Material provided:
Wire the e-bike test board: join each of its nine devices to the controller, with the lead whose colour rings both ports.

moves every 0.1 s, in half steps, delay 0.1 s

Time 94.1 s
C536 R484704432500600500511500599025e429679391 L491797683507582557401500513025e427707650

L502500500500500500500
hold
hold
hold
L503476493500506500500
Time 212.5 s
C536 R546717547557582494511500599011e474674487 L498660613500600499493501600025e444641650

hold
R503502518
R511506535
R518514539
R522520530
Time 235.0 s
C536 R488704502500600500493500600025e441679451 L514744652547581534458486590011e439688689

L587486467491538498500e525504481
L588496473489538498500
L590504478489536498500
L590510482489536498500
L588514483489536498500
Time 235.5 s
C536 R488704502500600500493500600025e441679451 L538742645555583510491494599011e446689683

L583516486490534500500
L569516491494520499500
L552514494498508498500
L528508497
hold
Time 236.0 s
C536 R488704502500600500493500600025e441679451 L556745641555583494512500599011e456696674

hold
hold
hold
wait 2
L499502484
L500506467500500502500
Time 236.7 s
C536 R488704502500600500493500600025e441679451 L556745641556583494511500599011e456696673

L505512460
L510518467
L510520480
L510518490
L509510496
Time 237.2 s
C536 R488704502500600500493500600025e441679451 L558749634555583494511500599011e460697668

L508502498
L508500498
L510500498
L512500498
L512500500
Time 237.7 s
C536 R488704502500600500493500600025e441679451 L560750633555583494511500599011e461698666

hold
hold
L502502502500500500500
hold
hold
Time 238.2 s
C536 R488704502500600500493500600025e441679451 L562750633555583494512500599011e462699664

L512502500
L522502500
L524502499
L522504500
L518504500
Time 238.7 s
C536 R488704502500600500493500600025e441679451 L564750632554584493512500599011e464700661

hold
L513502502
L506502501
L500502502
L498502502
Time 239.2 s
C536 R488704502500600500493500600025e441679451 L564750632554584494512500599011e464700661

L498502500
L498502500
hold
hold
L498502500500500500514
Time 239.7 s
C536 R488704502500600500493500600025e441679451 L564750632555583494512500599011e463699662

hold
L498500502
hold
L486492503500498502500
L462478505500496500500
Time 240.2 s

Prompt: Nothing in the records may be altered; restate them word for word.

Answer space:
Wire the e-bike test board: join each of its nine devices to the controller, with the lead whose colour rings both ports.

moves every 0.1 s, in half steps, delay 0.1 s

Time 94.1 s
C536 R484704432500600500511500599025e429679391 L491797683507582557401500513025e427707650

L502500500500500500500
hold
hold
hold
L503476493500506500500
Time 212.5 s
C536 R546717547557582494511500599011e474674487 L498660613500600499493501600025e444641650

hold
R503502518
R511506535
R518514539
R522520530
Time 235.0 s
C536 R488704502500600500493500600025e441679451 L514744652547581534458486590011e439688689

L587486467491538498500e525504481
L588496473489538498500
L590504478489536498500
L590510482489536498500
L588514483489536498500
Time 235.5 s
C536 R488704502500600500493500600025e441679451 L538742645555583510491494599011e446689683

L583516486490534500500
L569516491494520499500
L552514494498508498500
L528508497
hold
Time 236.0 s
C536 R488704502500600500493500600025e441679451 L556745641555583494512500599011e456696674

hold
hold
hold
wait 2
L499502484
L500506467500500502500
Time 236.7 s
C536 R488704502500600500493500600025e441679451 L556745641556583494511500599011e456696673

L505512460
L510518467
L510520480
L510518490
L509510496
Time 237.2 s
C536 R488704502500600500493500600025e441679451 L558749634555583494511500599011e460697668

L508502498
L508500498
L510500498
L512500498
L512500500
Time 237.7 s
C536 R488704502500600500493500600025e441679451 L560750633555583494511500599011e461698666

hold
hold
L502502502500500500500
hold
hold
Time 238.2 s
C536 R488704502500600500493500600025e441679451 L562750633555583494512500599011e462699664

L512502500
L522502500
L524502499
L522504500
L518504500
Time 238.7 s
C536 R488704502500600500493500600025e441679451 L564750632554584493512500599011e464700661

hold
L513502502
L506502501
L500502502
L498502502
Time 239.2 s
C536 R488704502500600500493500600025e441679451 L564750632554584494512500599011e464700661

L498502500
L498502500
hold
hold
L498502500500500500514
Time 239.7 s
C536 R488704502500600500493500600025e441679451 L564750632555583494512500599011e463699662

hold
L498500502
hold
L486492503500498502500
L462478505500496500500
Time 240.2 s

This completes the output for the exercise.